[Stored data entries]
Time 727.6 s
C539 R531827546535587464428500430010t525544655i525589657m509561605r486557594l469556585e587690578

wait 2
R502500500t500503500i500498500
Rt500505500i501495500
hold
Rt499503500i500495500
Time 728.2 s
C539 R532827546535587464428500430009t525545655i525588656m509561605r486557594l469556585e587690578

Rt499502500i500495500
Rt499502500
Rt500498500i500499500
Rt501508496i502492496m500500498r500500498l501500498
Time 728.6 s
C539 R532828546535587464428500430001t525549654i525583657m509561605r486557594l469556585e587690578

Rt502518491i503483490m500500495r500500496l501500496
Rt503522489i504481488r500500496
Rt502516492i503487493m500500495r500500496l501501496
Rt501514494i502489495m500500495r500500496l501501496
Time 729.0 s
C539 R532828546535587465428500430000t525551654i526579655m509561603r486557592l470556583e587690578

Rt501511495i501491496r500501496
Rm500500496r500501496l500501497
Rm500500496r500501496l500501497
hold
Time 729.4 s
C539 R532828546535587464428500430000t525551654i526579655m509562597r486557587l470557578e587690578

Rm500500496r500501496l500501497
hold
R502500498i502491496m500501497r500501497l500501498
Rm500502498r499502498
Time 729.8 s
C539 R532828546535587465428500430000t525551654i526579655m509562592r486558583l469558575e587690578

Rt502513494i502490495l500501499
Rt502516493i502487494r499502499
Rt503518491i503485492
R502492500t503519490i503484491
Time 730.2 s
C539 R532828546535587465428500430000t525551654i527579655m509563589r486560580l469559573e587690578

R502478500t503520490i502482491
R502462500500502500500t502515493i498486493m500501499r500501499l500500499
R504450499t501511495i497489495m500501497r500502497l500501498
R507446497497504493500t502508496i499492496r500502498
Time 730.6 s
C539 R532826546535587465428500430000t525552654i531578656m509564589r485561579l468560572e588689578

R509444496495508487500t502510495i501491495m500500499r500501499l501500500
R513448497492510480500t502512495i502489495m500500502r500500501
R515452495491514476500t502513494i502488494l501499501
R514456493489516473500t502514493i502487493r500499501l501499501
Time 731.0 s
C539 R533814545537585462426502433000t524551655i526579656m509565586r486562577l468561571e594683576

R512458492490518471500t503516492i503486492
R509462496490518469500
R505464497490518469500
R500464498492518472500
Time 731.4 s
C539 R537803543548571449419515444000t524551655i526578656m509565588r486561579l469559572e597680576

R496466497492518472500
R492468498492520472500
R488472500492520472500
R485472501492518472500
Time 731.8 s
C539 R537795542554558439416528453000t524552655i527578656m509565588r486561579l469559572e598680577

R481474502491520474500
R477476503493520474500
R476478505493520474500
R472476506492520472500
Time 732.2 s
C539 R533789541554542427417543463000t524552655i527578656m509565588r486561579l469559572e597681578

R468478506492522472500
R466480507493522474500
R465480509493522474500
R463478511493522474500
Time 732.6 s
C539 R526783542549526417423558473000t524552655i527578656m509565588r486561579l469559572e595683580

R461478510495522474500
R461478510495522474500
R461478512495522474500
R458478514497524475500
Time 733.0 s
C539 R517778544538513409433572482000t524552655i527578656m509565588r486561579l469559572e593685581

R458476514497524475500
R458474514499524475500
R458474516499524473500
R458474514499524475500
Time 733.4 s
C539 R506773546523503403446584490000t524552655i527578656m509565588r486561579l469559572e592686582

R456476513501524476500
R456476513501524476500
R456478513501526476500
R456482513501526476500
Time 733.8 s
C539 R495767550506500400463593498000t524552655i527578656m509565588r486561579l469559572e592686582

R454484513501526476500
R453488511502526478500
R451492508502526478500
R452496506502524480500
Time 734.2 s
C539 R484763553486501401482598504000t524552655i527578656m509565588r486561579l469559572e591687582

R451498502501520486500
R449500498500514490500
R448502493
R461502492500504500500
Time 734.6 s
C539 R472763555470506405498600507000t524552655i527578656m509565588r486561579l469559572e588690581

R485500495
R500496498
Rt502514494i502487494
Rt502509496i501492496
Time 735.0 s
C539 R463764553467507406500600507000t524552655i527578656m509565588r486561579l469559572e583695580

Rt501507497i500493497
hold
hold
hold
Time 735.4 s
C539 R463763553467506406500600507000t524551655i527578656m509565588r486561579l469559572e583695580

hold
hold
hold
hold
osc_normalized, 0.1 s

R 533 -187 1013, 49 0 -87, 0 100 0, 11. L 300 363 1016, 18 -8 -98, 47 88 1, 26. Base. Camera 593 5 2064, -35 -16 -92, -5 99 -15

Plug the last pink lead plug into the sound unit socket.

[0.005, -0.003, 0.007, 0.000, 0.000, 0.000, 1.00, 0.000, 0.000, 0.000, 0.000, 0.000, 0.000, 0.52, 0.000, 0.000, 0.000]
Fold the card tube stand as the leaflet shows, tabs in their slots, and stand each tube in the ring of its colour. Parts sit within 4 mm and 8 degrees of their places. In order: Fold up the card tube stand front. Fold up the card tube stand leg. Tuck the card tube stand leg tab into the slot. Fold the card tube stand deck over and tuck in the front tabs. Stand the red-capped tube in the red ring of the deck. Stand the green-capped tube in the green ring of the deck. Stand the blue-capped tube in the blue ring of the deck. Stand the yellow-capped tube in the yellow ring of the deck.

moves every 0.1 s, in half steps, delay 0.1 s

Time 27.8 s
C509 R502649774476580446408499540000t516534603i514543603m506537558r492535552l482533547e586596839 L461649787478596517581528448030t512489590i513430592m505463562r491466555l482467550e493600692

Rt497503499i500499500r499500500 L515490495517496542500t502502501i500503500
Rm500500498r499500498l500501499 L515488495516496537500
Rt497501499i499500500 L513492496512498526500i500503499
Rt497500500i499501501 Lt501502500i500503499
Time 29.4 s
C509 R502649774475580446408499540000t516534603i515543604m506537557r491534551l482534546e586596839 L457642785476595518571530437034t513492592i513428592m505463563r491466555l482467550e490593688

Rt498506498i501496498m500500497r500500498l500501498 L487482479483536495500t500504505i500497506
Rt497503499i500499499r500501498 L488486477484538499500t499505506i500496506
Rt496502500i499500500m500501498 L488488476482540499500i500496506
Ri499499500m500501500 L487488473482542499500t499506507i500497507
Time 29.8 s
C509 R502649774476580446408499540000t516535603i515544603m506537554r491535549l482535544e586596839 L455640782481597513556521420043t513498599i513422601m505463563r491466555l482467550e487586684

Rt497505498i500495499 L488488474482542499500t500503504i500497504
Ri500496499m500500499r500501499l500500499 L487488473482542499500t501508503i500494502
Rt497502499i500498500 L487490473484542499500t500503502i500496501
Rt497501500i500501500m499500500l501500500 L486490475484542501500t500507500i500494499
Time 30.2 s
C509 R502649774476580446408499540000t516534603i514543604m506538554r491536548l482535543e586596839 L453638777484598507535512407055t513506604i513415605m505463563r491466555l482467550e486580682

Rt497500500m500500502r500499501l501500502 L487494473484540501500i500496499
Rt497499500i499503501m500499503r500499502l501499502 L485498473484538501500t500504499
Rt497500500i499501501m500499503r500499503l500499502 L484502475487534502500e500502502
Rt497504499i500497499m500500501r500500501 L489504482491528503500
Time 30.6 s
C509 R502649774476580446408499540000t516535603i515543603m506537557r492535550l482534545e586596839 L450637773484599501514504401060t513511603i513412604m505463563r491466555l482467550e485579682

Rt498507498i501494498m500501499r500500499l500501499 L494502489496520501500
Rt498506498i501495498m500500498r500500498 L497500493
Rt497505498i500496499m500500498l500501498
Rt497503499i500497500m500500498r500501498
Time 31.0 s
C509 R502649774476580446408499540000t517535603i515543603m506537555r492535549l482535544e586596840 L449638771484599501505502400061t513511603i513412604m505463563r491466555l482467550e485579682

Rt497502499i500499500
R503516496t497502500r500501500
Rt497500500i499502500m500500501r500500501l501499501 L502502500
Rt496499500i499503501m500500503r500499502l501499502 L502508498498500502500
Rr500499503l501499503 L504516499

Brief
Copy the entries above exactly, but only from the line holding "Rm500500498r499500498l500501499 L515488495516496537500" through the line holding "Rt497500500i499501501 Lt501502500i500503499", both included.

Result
Rm500500498r499500498l500501499 L515488495516496537500
Rt497501499i499500500 L513492496512498526500i500503499
Rt497500500i499501501 Lt501502500i500503499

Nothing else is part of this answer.